В первую очередь стремились «освободить» сцену от драматургии, от литературы. В сознании модернистов ценность театра исчерпывалась самодовлеющей игрой сценических форм, изощренностью условных приемов, зрелищностью режиссерской партитуры. Тогда распространилась и стала крылатой фраза, что пьеса – только «предлог» для спектакля и значение ее едва ли не второстепенное. Декларированный режиссером и теоретиком Г. Фуксом в книге «Революция театра» (опубликована в России в 1908 г.) мятеж против «засилья» литературы захватил многих участников авангардистского движения.
Идеология и эстетика Мейерхольда
Виднейшим среди них, поистине вождем театрального модернизма был Вс. Э. Мейерхольд (1876–1940).
Двадцатые годы оказались эпохой победоносного торжества Мейерхольда, его сторонников и последователей, – с их воинствующей безбожностью, отрицанием русских национальных традиций и ценностей и вызывающе игровым, в сущности, бездуховным отношением к миру.
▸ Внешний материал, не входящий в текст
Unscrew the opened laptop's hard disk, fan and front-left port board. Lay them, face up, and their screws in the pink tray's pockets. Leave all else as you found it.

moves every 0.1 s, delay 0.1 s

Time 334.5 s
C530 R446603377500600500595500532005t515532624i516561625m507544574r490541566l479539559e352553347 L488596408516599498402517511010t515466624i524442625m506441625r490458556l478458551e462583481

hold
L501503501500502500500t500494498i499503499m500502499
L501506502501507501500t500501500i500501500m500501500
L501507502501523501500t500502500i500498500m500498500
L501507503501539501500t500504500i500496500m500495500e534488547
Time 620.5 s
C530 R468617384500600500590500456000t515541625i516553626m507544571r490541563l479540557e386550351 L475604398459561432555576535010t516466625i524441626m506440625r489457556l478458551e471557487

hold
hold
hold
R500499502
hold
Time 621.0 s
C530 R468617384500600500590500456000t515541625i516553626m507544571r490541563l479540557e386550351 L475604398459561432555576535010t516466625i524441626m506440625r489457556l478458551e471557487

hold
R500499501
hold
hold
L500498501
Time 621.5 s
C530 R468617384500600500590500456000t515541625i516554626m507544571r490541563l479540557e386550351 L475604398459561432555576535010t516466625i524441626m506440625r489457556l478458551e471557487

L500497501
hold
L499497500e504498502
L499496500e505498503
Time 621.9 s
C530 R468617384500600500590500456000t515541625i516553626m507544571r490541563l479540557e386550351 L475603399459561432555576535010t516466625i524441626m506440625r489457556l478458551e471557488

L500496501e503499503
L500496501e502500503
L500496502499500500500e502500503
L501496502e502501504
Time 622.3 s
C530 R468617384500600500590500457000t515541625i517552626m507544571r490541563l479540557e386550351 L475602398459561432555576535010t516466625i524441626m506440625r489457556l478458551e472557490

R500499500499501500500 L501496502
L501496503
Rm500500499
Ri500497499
Эстетизация развратных действий, культ расхристанности как эпицентр художества – типичные проявления «театральности», составившей наследие «мастера» (режиссер любил, чтобы его так называли).
Еще в предреволюционные годы Мейерхольд утверждал самоценность искусства, противопоставлял художественное творчество жизни, отрицал исторически сложившуюся в отечественной культуре совокупность традиций.
По выражению искусствоведа В. Н. Прокофьева, режиссер вступил в борьбу против самого человечного искусства в русском театре, против эстетики Чехова, Горького, Льва Толстого, Станиславского, противопоставив ему условный театр масок, трагический гротеск, балаган. Именно он чаще всего, по его собственному выражению, «наносил удар в сердце человека», когда заставлял актеров создавать сценический образ по законам стилизации и барельефа.
Шумный резонанс в свое время имела его постановка оперы М. Мусоргского «Борис Годунов» в Мариинском театре (1911). Уже тогда зрителям бросалась в глаза странная наклонность изображать древний русский быт непременно так, чтобы из него «сквозило русское варварство и голая нищета». Народ в спектакле предстал нищенски одетым, в лаптях, в лохмотьях, в народной толпе возникали юродивый в невероятном отрепье, непристойный скоморох, пьяные бродяги. Тенденциозная последовательность Мейерхольда рождала законное недоумение критики: «Почему же русский couler local должен состоять непременно в пьянстве, в пьяном бормотании, в свинских позах и бесстыдных телодвижениях? Почему же, раз вы выводите толпу, то непременно нужны первобытные лапти, нищенские свитки, какие-то звериные шапки, рубища, опорки и всякая тому подобная дрянь?» 3.
Короткое время близкий Мейерхольду А. А. Блок вскоре почувствовал отвлеченно-умозрительный характер его спектаклей.
О его постановках 1910-х годов поэт писал: «Узорные финтифлюшки вокруг пустынной души, которая и хотела бы любить, но не знает источников истинной любви. Так как нет никакого центра… Претензии на пересаживанье каких-то графов Гоцци на наш бедный, задумчивый, умный север, русский, – есть только бесчинство» 4.
Блок в письмах достаточно беспощадно оценивал режиссера, относя его к числу «прирожденных плагиаторов с убогим содержанием души, но с впечатлительностью, которая производит впечатление таланта», и, считав, что Мейерхольд погибнет как художник, если не бросит «вовсе кукольное и не вернется к человеку».
Уместно напомнить и о наблюдении критика А. Р. Кугеля, который зорко подметил принципиальное расхождение режиссера с ценностными установками русской классики: «Мейерхольд всегда ненавидел быт, "преодолевал" его и всегда искал злобного, мстительного, унижающего всякое идеалистическое представление гротеска».
На Мейерхольда, конечно, сильно повлияло модное в начале XX века ницшеанство – с характерным для него идолопоклонством перед личностью. Идеология «сверхчеловека» оказалась для него мощным жизненным стимулом. В режиссерском творчестве он почувствовал возможность беспрепятственного развертывания своих притязаний, замыслов, фантазий. Мейерхольд ставил спектакли, подчиняя их своему театральному самоутверждению, ставил, по существу, ради одного героя. Этим героем, по остроумному замечанию А. Р. Кугеля, был он сам. Одной вере он не изменял никогда – вере в себя. Искусство как сотворчество, режиссура как общее дело, устремленное к сценической гармонии, к ансамблю, мало увлекали его.